The AI produced a pytest file.

A perfectly normal, completely useless pytest file. Not markdown. Not a custom runner. Just… pytest. The exact thing I explicitly did not want.

Turns out “markdown format” to an AI means “write about markdown” not “create markdown files.” And “custom test runner” apparently means “use the test runner you already know.”

So I added a section called “What This Pattern Produces” that literally spells out: you are creating TWO things… a .md file AND a run_tests.py script. NOT pytest. NOT jest. NOT xunit.
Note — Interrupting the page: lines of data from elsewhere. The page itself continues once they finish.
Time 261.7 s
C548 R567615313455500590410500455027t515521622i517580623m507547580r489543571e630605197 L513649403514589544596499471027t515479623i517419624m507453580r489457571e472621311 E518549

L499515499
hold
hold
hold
Sometimes you have to treat language models like they’re very smart toddlers.

Proof It Actually Works

To validate the skill wasn’t garbage, I built packet-groper… a network scanner that finds live hosts on your subnet. Three sessions:

SessionWhat Happened
143846Set up project, wrote failing tests (TDD red phase)
145016Pivoted to literate testing, created markdown tests + runner
153336Implemented the scanner, all 16 tests pass

The result? A CLI that scans ~1000 hosts in 15 seconds using 100 concurrent workers. Built almost entirely through the test-driven loop I’d been trying to enable.

What I Actually Learned

Tests are the oracle. Give an agent good tests and it can work autonomously. Give it bad tests and you’ll spend more time fixing the fixes than just writing the code yourself.

Intent matters. If you don’t explain why something should work a certain way, the AI will find creative shortcuts that technically pass but completely miss the point.

Be painfully explicit about deliverables. “Use markdown format” is not the same as “create a file called tests.md.” Assume the AI will find the most convenient interpretation of your instructions, and that interpretation is probably wrong.

Iteration is the job. Twelve rounds felt like a lot. But each round fixed real problems I couldn’t have anticipated. The prompt that finally worked looks nothing like the one I started with.

Validate on real projects. packet-groper exists because I needed to know the skill actually worked, not just that it looked like it would work.

Now if you’ll excuse me, I need to go add more explicit instructions to my other prompts. Apparently none of them are clear enough either.